The greater transmission success of PAV isolates in the greenhouse did not translate to a higher incidence of PAV in the field experiment. It is likely that the onset of mature plant resistance arrested disease spread and prevented the development of asymmetry in the distribution of PAV and PAS (Lindblad & Sigvald, 2004). The predominant agricultural practice in New York state is to sow grain crops in the fall and let them overwinter as seedlings. As a result, aphid migrants leaving summer crops have an opportunity to initiate and enlarge disease foci while plants are still very young.
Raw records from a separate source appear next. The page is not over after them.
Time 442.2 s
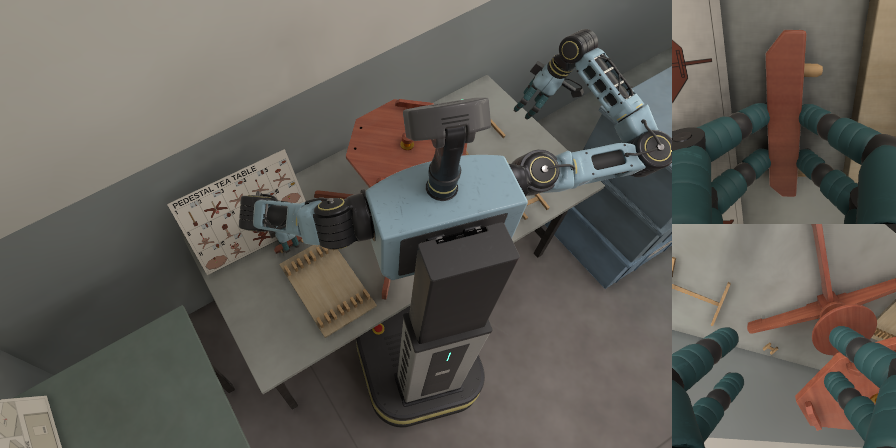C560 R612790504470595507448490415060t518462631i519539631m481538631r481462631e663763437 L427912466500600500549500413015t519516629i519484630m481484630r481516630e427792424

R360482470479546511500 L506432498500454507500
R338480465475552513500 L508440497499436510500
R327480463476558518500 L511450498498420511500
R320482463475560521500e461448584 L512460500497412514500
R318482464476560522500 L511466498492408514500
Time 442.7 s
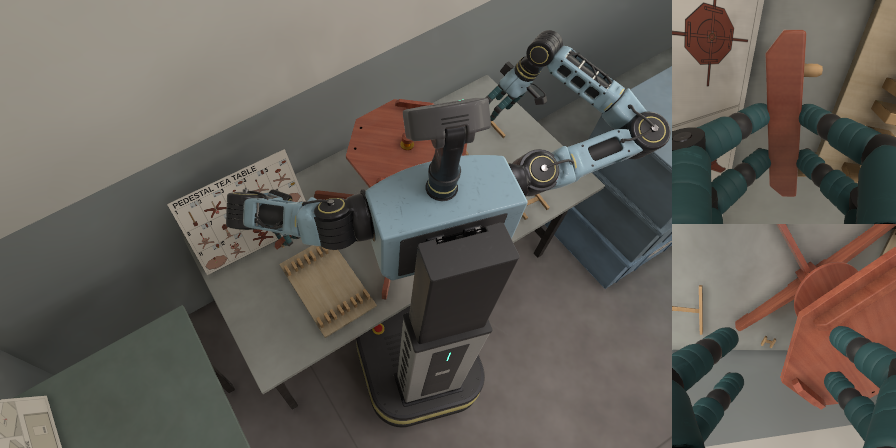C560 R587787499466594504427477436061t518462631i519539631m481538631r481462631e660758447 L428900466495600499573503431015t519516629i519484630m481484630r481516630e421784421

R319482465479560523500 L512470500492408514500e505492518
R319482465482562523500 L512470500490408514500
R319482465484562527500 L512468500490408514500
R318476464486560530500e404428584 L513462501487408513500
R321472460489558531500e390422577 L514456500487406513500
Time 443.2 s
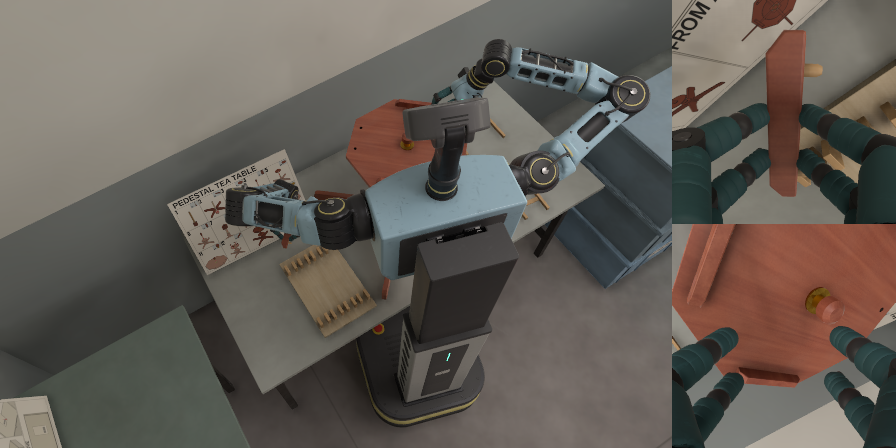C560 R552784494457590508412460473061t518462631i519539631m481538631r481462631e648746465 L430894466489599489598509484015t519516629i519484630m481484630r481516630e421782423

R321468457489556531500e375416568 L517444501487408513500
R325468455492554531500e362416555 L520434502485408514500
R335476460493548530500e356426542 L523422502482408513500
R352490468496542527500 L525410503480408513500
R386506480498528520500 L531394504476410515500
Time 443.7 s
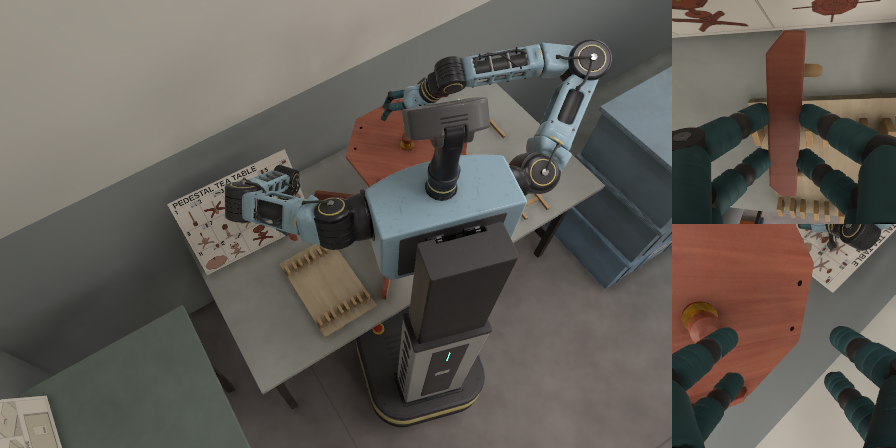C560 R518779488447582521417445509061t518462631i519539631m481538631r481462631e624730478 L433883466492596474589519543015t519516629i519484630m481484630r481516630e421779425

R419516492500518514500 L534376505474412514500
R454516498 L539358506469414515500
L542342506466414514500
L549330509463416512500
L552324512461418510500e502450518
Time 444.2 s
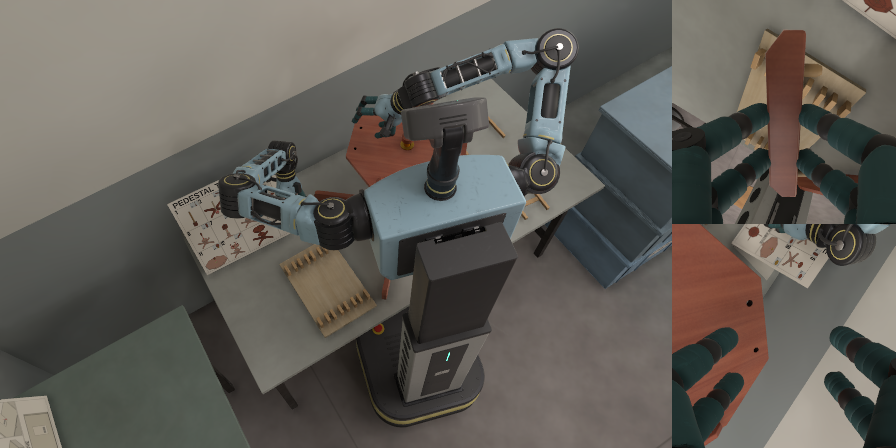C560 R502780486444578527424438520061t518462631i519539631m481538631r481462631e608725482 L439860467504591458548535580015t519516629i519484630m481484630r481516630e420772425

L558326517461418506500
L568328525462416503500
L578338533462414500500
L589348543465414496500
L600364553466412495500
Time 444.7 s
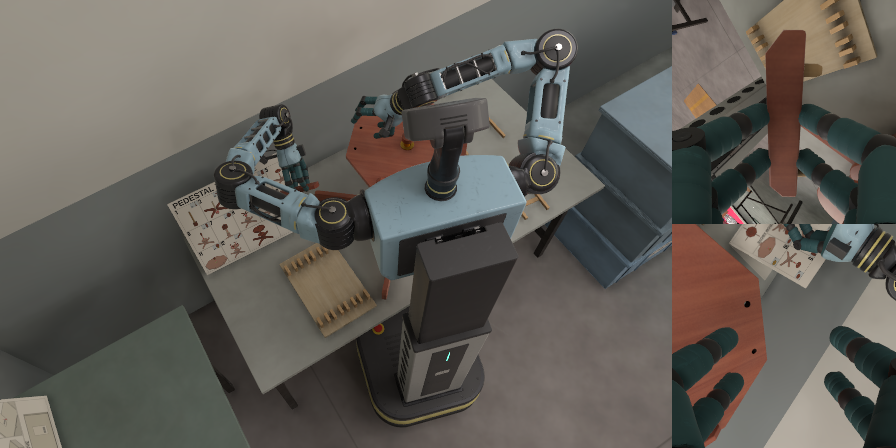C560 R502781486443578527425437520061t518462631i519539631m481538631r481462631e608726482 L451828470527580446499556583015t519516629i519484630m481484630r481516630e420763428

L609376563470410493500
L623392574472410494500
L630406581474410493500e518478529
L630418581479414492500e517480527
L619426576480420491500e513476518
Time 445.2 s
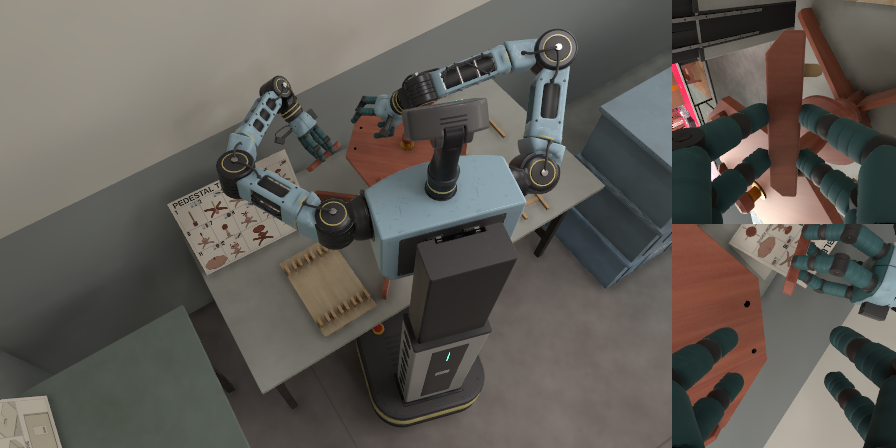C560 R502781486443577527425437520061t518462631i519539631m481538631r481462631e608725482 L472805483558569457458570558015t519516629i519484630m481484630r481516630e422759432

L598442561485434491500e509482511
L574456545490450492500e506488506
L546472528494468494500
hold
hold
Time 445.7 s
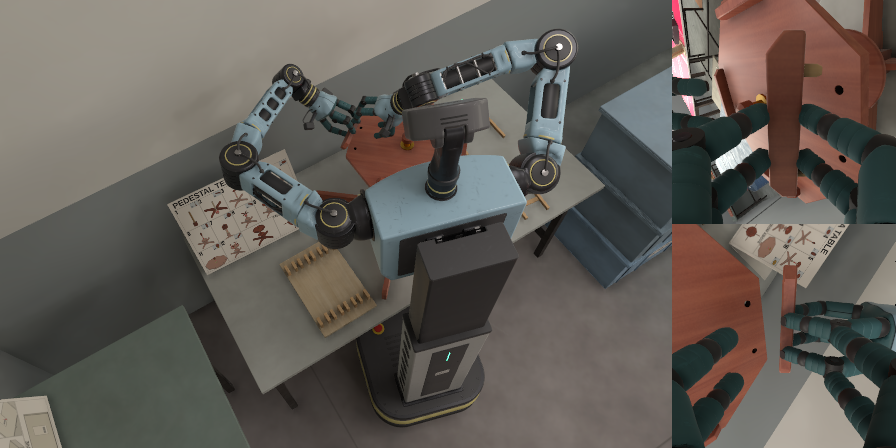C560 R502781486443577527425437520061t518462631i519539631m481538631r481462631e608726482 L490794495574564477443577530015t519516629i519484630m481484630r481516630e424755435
In greenhouse Expt. 1, PAS transmission success significantly increased when eight aphids instead of two were used to carry out inoculations. This implies that the effects of vector selection and within-host dynamics on virus population structure will be dependent on the number of vectors present. It is possible that a high aphid density in field plots homogenized any potential differences in the spread of PAV and PAS.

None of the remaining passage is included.